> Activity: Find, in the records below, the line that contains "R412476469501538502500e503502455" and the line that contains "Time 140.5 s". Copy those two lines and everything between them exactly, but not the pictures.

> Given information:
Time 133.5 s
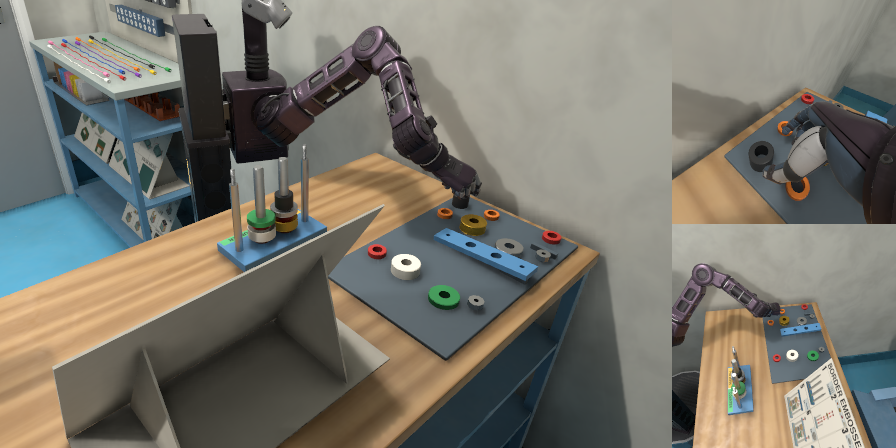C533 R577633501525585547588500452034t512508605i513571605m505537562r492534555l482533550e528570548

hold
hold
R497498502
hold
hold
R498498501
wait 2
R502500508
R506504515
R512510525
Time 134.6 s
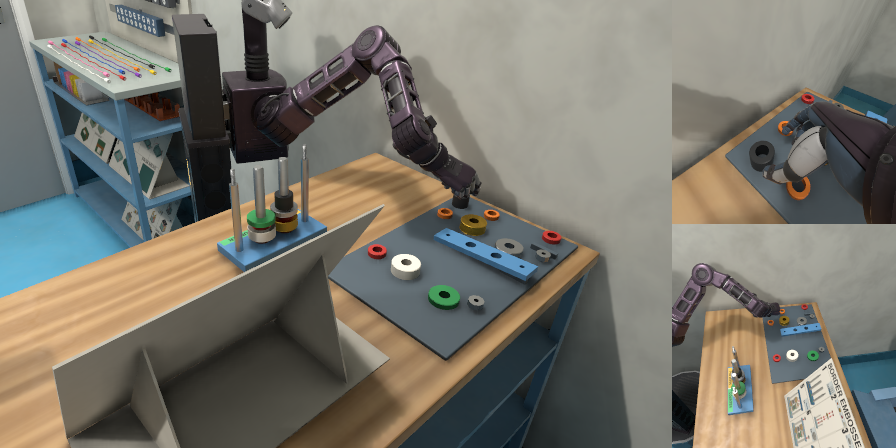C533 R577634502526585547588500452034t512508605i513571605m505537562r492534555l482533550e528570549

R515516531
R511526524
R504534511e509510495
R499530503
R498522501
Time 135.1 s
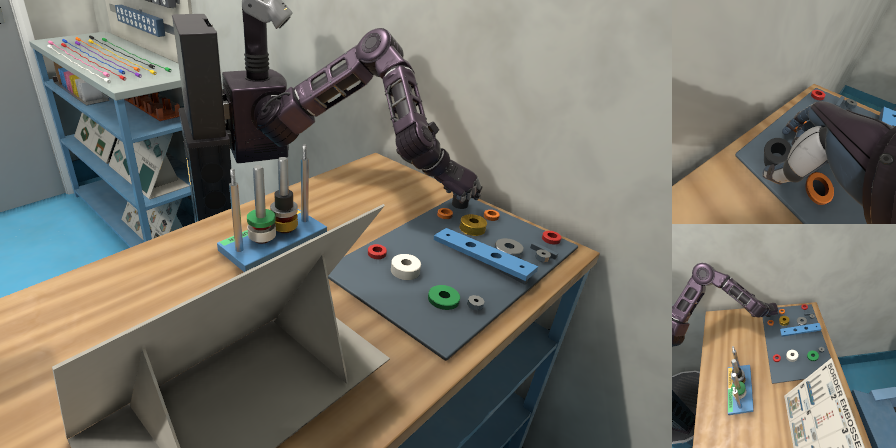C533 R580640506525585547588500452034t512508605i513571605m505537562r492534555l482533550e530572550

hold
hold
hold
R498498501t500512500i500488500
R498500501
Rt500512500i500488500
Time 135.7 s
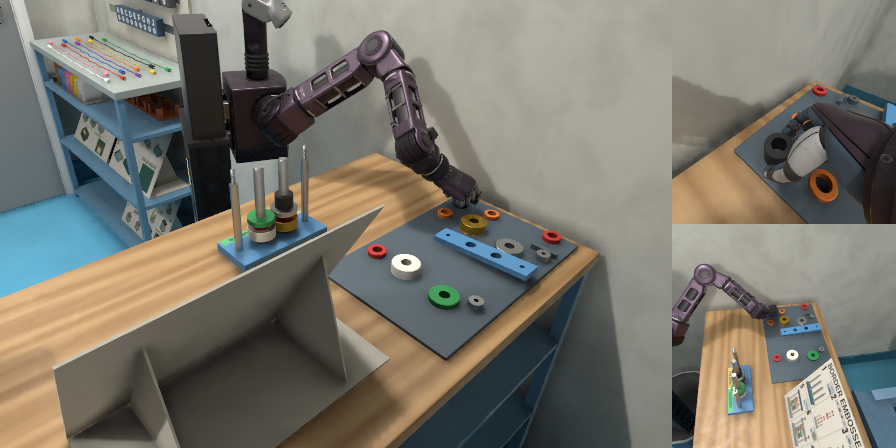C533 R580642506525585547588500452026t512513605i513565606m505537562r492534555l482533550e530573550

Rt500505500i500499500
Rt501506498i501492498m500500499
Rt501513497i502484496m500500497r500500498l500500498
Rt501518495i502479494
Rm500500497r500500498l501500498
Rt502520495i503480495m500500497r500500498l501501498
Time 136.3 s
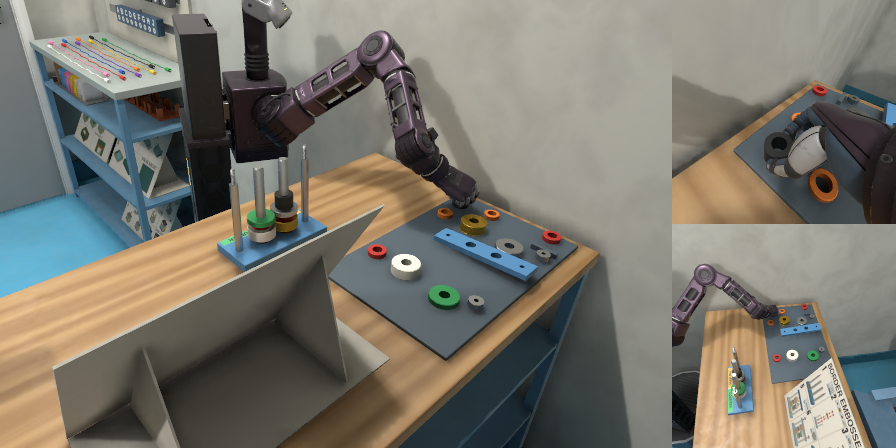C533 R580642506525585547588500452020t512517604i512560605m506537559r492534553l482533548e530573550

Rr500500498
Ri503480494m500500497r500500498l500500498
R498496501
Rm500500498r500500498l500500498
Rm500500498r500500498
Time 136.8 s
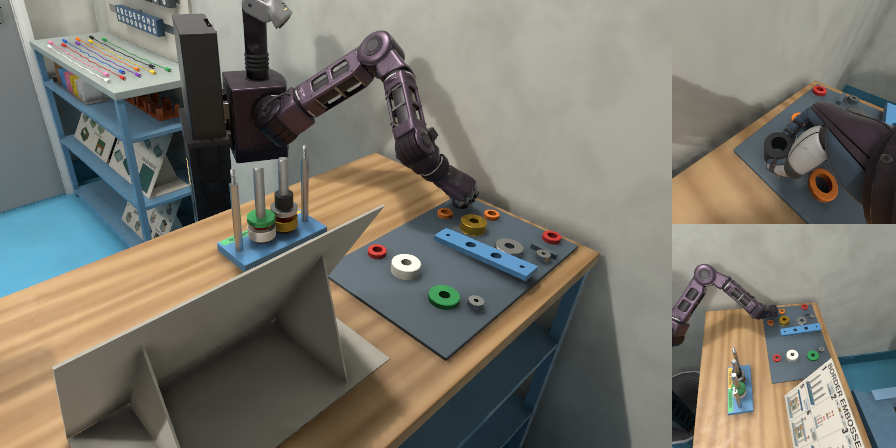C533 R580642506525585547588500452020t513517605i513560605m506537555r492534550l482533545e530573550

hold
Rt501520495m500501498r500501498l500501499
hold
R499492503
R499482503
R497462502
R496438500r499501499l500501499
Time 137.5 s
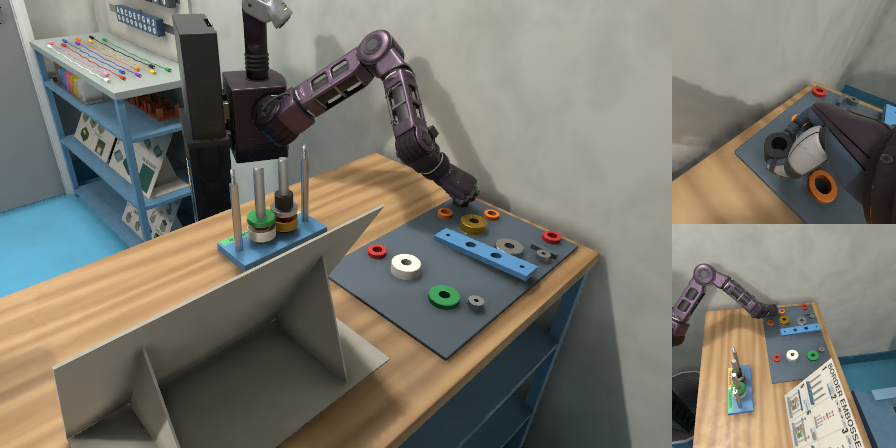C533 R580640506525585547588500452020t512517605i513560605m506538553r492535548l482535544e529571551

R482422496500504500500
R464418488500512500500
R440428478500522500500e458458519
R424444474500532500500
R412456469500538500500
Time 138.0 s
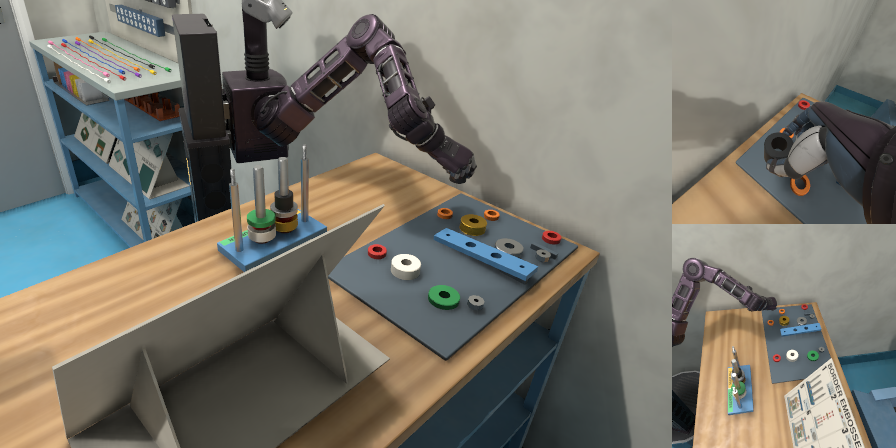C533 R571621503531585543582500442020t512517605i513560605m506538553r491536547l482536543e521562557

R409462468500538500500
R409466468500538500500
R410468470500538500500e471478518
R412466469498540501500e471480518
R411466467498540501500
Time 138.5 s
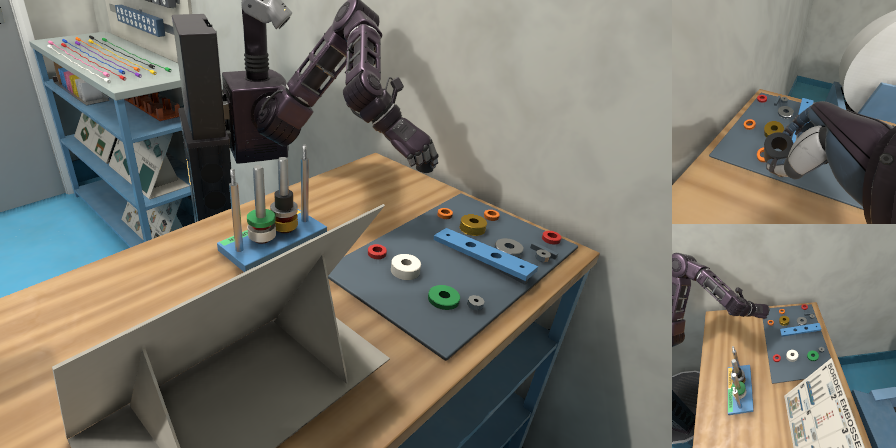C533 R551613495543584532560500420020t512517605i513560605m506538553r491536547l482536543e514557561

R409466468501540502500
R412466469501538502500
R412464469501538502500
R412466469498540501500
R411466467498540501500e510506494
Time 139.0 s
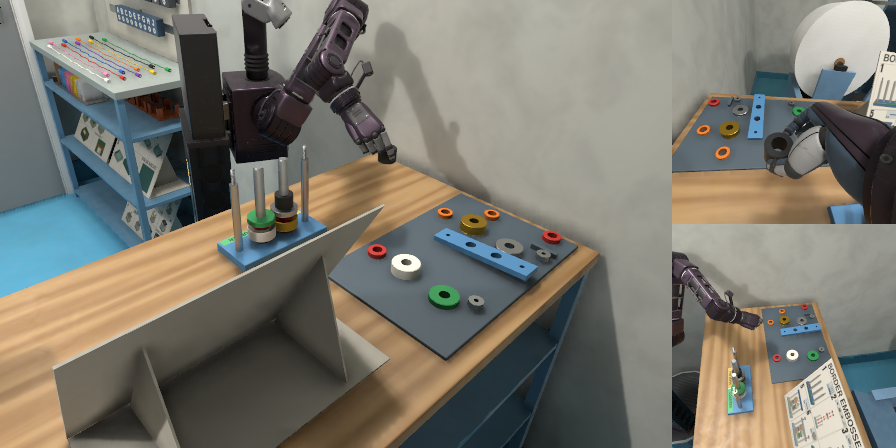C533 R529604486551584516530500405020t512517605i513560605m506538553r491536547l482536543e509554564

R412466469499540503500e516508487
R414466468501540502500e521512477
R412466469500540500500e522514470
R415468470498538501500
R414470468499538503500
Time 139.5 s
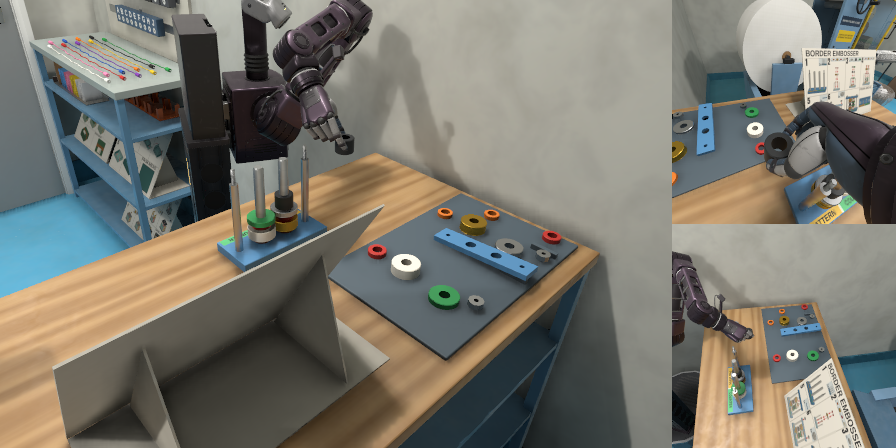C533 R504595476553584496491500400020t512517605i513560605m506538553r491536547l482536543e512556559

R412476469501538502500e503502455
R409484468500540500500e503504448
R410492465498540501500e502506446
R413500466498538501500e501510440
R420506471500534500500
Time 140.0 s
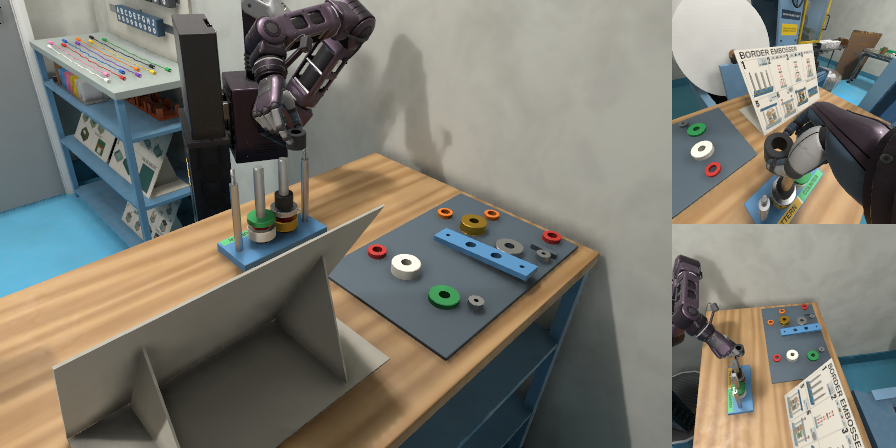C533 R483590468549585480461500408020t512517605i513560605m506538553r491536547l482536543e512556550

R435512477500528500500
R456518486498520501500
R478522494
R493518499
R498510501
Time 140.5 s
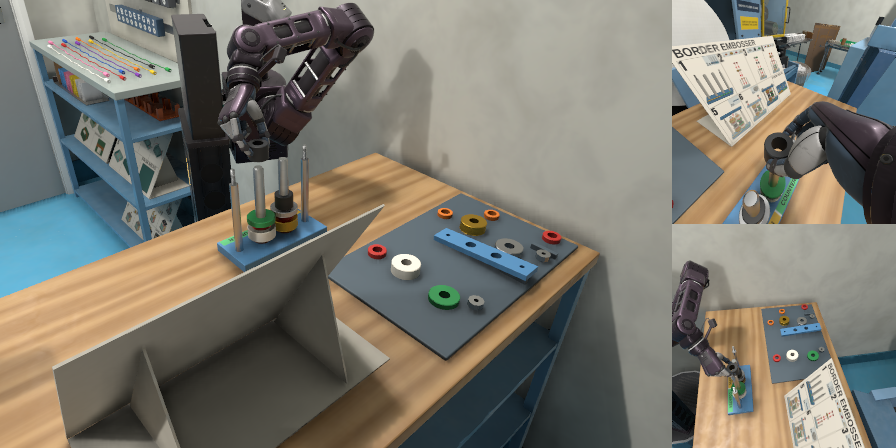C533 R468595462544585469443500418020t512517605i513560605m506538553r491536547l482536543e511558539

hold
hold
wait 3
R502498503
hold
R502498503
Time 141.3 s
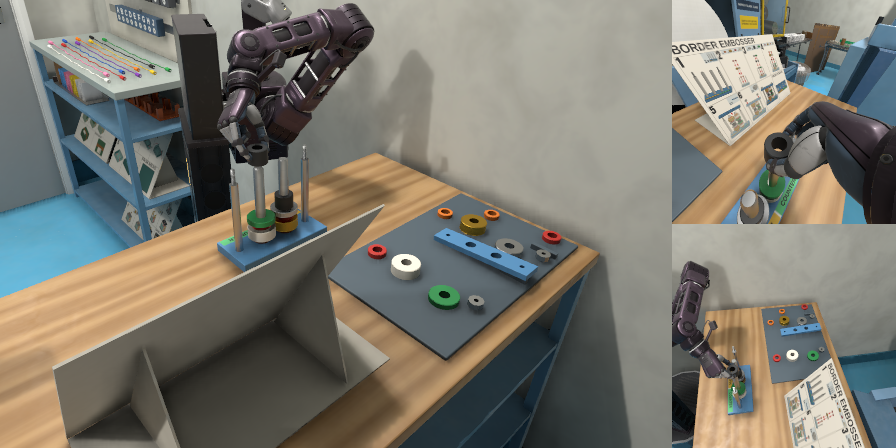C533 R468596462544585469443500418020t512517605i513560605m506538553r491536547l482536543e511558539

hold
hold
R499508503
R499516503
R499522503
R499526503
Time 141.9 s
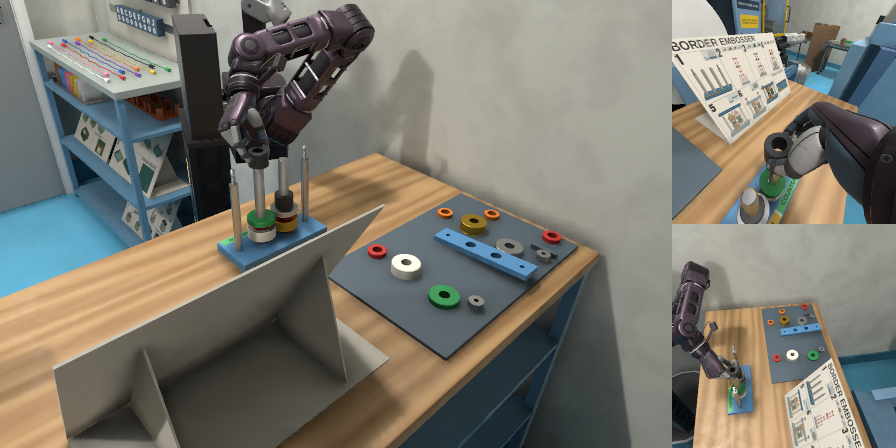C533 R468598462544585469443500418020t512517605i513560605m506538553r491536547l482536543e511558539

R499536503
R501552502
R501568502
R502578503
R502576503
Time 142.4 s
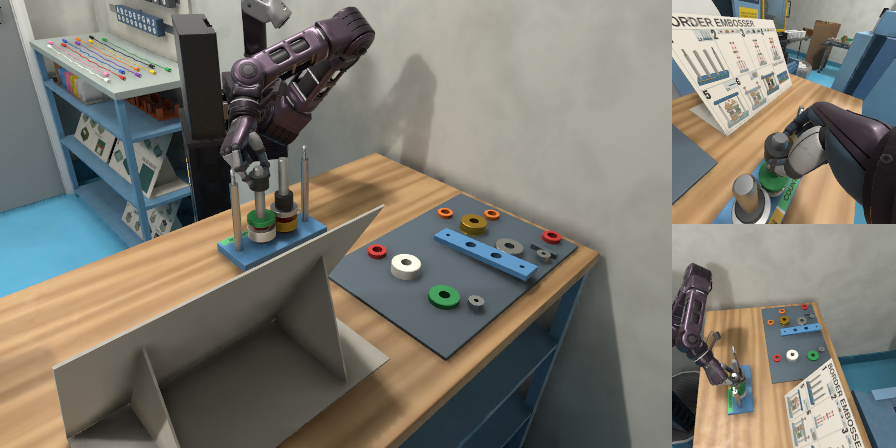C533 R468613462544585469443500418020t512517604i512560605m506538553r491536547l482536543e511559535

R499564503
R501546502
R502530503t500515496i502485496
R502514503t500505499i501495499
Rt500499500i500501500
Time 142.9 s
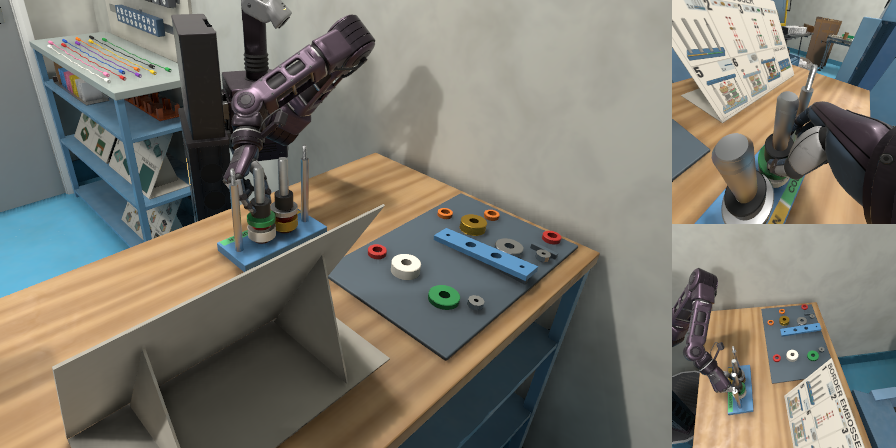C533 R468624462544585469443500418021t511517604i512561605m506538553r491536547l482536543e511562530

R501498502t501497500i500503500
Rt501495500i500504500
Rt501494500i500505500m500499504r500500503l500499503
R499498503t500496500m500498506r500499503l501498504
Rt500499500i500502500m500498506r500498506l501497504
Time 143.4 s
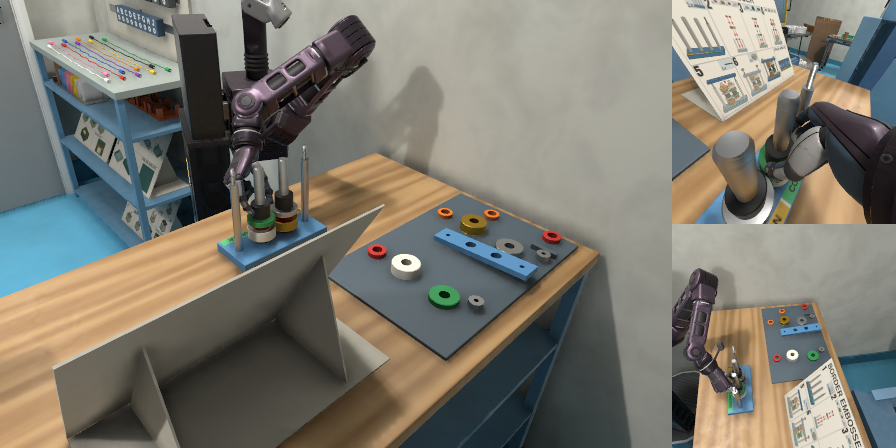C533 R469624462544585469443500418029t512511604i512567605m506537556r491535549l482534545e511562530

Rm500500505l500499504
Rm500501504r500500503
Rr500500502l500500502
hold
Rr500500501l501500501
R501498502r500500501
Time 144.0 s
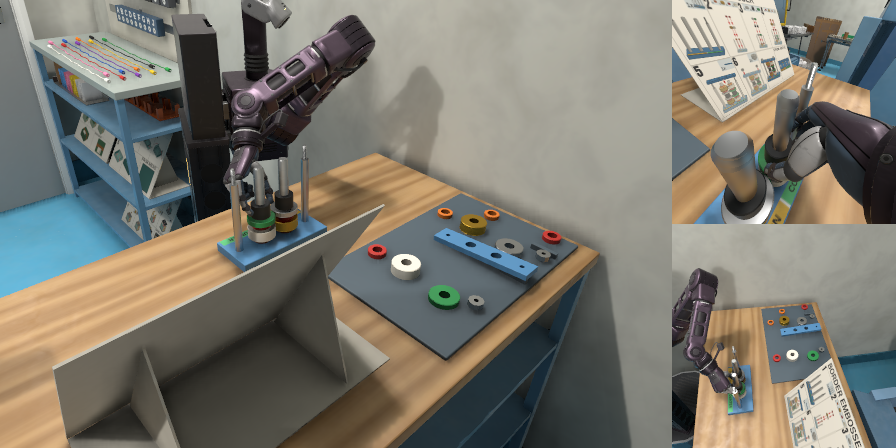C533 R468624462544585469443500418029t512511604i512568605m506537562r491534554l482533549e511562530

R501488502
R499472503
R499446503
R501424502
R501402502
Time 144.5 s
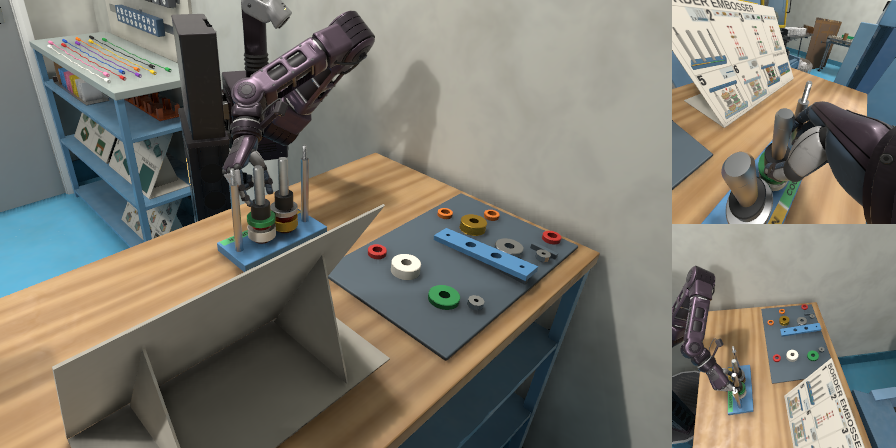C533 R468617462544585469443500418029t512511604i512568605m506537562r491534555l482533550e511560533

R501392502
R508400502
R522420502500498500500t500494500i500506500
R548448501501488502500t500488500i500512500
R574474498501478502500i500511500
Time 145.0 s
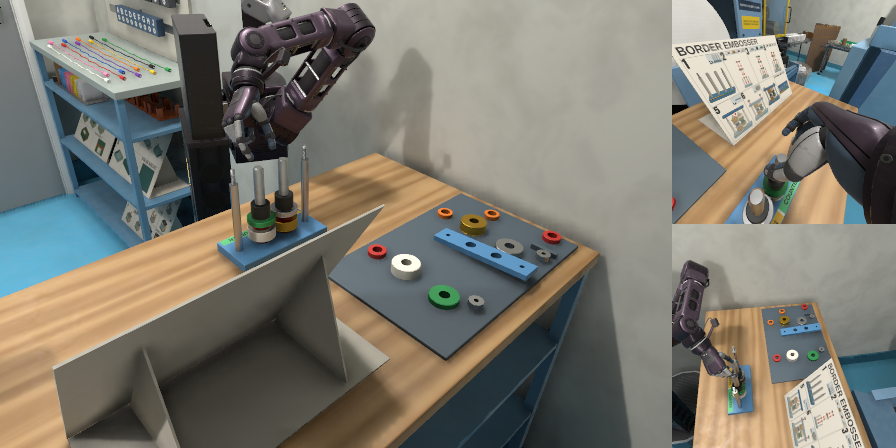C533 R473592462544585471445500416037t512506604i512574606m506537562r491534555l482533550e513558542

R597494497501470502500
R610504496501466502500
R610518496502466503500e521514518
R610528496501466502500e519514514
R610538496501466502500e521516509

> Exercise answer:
R412476469501538502500e503502455
R409484468500540500500e503504448
R410492465498540501500e502506446
R413500466498538501500e501510440
R420506471500534500500
Time 140.0 s
C533 R483590468549585480461500408020t512517605i513560605m506538553r491536547l482536543e512556550

R435512477500528500500
R456518486498520501500
R478522494
R493518499
R498510501
Time 140.5 s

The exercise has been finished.